The Merry Wives of Windsor by William Shakespeare – Barbican Theatre, London

The Merry Wives of Windsor is often looked-down-upon as a casual piece of throwaway entertainment lacking substance or serious intent, with little for scholars to get their teeth into. However, this is a play whose time is surely coming again: a Shakespeare in which the leads are played by women, who drive the plot and control the action has almost unique appeal. And it is genuinely funny, a quality brought out with delightful energy in the RSC’s current version, now transferred from Stratford to the Barbican.

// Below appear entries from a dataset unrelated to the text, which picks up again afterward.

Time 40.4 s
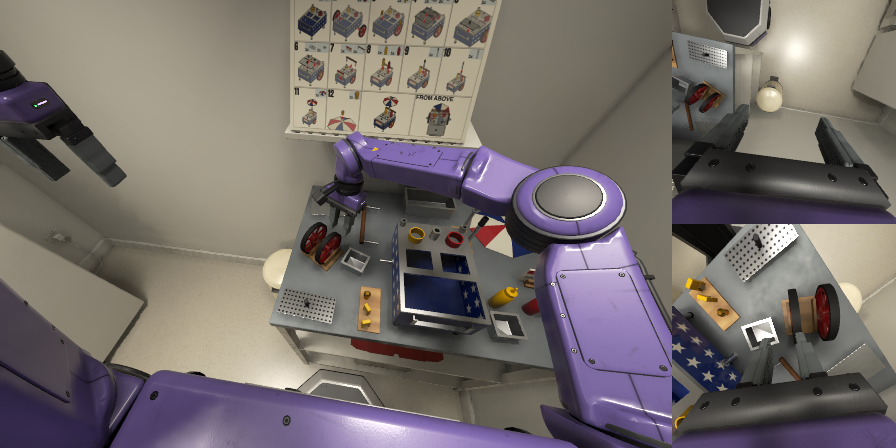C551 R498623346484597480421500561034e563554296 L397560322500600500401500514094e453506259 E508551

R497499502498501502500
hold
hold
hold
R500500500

The most immediately striking aspect of Fiona Laird’s production is Lez Brotherston’s set, which features the timber skeletons of two Tudor buildings, with parking and tourist-board signs subtly locating them in the 21st century. Not only do they rotate to supply interiors and exteriors, they also glow in exceptionally tacky rainbow colours, This is Windsor via The Only Way is Essex which, with reality tv the soap operas of today, makes sense.  Brotherston’s costumes are also a treat, combining doublets with suits, Elizabethan lace collars with rugby shirts and brocade bodices with patterned leggings. Meanwhile, we know Falstaff is out of his depth by the MCC blazers and Union Jack waistcoats he wears, belonging to a different world. The performers are right behind the concept, delivering a succession of comic treats. The two conspiring wives, Mistresses Ford and Page, who set up and humiliate Falstaff three times in a row, are played with Essex verve by Beth Cordingly and Rebecca Lacey, who have a particularly good time acting out conversations the benefit of the concealed Falstaff in hilariously wooden style. Katy Brittain also stands out as the merrily drunken Hostess of the Garter Inn, who enjoys herself more than everyone else put together, always clad head-to-toe in leopard print.

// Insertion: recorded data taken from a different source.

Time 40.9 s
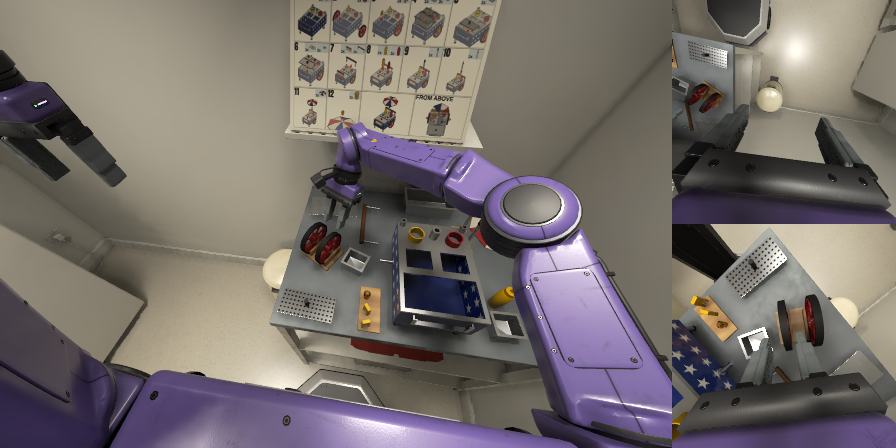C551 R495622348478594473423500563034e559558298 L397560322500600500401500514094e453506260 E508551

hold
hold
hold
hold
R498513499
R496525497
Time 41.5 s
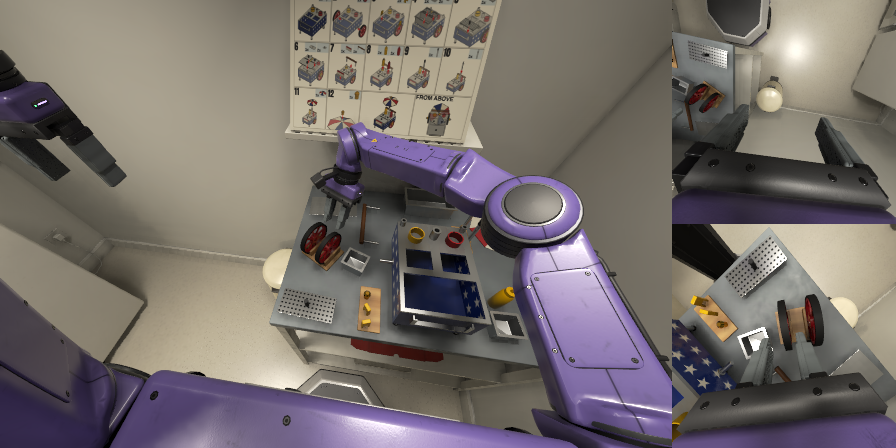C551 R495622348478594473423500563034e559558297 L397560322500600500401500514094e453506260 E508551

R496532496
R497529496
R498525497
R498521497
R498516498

David Troughton gives a subtle and compelling performance as Falstaff, who simply cannot understand why he is the butt of the jokes. Troughton plays him as an alcoholic who thinks he is on top of things, but is only barely connected to reality. He is venal, violent and self-obsessed but, like any comic victim, the audience cannot help but feel sorry for him. The production does have its weaknesses. Every RSC show these days seems to require a lengthy, pointless preamble, perhaps to avoid panicking the audience with difficult dialogue upfront. Laird gives us a full set of introductions to the cast, who then go on to introduce themselves anyway in Shakespeare’s text, and a film of Elizabeth I commanding the play to be written, a theory that the production’s own programme thinks is a myth. It also seems wrong that the final scene around Herne’s Oak in Windsor Great Park, which opens the play beyond the inward-looking Tudor suburbia, is relocated to a statue in the town square, presumably for convenience.

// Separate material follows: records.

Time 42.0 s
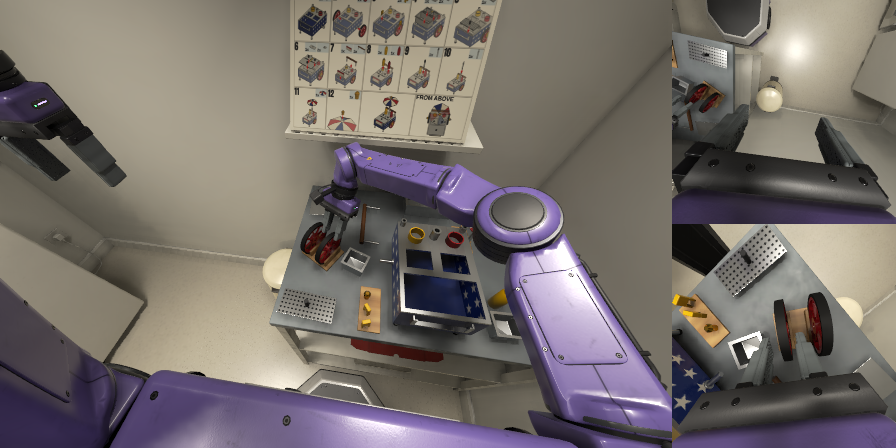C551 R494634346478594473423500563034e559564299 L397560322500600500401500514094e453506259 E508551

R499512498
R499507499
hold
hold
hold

However, this is an excellent production with a seriously watchable cast. Merry Wives is a play that deserves to be taken seriously. It is highly unusual in Shakespeare’s canon in that it is almost entirely in prose and concerns middle-class characters (and their servants) with no hint of the aristocracy, other than Falstaff himself, and no mention of politics. It is a straightforwardly funny play, without the usual distractions of a  Shakespeare comedy, and highly accessible. It is also full of insight into the lives of ordinary people and makes for a thoroughly enjoyable evening, just as Shakespeare intended.